I'm working on some statistics related queries. I'm trying to get the security id, date and count of hosts connected to.
index=wineventlog sourcetype="WinEventLog:Security" 4624 |
fields host,Security_ID,_time |
bucket _time span=1d |
stats dc(host) by Security_ID, _time
They work perfectly until I start adding Security_ID. With no by
command or only based on time it's fast.
I also tried to do a dedup Security_ID, _time, host
before the stats dc command but it didn't help the overall speed.
It takes well over 10 minutes to complete this search for a week, and I'd like to be able to run this for 30 60 or 90 days. What do I need to do for that to be viable?
Heya @timbCFCA, if DalJeanis solved your problem, please don't forget to accept an answer! You can upvote posts as well. (Karma points will be awarded for either action.) Happy Splunking!
Seems puzzling, I do see that Security_ID gets used as a source key several times in transforms.conf in the TA, I wonder if that causes any overhead. Maybe try specifying EventCode=4624 so that it isn't searching through all fields looking for 4624.

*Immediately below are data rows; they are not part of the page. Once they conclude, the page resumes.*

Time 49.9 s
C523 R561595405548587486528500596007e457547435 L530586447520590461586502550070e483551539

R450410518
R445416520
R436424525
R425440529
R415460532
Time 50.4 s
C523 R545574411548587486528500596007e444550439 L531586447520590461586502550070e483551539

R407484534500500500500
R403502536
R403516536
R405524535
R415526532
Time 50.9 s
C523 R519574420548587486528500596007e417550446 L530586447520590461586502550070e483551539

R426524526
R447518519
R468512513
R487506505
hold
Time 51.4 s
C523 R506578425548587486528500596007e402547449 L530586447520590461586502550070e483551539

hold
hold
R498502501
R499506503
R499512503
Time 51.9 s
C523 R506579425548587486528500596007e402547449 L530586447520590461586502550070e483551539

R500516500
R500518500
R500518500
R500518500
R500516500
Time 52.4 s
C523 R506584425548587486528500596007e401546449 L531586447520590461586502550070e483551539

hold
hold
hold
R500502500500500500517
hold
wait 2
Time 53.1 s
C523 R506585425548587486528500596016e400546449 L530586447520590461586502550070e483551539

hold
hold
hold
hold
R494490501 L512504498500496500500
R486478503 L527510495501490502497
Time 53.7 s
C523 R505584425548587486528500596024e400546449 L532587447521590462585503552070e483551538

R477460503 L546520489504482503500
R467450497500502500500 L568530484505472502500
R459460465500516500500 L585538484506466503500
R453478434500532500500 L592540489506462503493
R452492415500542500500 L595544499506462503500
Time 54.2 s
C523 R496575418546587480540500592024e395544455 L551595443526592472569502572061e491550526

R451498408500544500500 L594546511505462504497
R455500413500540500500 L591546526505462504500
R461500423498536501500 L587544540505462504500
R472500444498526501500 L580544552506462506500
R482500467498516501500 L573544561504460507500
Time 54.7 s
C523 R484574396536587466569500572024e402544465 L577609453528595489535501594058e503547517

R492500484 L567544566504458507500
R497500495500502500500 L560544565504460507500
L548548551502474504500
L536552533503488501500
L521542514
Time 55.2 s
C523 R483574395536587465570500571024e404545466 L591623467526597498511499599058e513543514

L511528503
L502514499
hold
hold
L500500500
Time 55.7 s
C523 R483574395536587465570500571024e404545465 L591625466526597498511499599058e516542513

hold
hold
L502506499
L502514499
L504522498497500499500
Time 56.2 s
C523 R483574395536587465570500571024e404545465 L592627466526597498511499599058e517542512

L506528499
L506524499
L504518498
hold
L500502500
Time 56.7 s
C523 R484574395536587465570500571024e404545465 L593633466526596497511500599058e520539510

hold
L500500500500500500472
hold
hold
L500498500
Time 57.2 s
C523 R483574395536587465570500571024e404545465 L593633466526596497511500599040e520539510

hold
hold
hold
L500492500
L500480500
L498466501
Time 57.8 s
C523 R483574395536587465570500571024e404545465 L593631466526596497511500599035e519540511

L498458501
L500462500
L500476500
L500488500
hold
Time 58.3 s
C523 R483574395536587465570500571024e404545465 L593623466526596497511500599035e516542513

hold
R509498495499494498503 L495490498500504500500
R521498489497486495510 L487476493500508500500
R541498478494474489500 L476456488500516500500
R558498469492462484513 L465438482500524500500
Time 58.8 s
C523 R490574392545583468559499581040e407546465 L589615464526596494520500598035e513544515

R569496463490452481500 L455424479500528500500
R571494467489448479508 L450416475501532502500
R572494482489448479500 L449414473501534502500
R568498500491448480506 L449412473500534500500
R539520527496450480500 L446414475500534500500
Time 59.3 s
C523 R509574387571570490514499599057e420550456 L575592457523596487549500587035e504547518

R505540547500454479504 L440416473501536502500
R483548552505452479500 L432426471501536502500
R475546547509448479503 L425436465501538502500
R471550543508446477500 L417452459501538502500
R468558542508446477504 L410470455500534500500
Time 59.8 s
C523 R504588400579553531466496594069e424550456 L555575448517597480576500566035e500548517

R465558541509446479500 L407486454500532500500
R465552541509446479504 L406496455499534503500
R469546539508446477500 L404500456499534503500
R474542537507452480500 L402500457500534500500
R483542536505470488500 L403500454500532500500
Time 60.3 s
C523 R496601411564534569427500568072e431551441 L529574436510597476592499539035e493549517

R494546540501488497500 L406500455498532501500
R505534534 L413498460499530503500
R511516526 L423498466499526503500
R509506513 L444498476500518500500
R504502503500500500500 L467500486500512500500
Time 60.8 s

How often are you running the search? If you are running it fairly often, then you might consider a summary index so you don't have to re-spin the whole search multiple times a day.
Try this -
index=wineventlog sourcetype="WinEventLog:Security" 4624
| fields host, Security_ID, _time
| eval _time=floor(_time/86400)*86400
| dedup host,Security_ID,_time
| stats dc(host) by Security_ID, _time
Explanation -
eval
is streaming and distributed, while bin
is not. This way, the binning can be done at the individual indexers.
Try it with and without the dedup
and see what happens.
@DalJeanis not really. It did let me save as an accelerated search which helps.
@timbCFCA - Well, that's a decent consolation prize.
Did you try it without the dedup
, which is redundant with the dc()
?
@timbCFCA - Did this change the run time at all?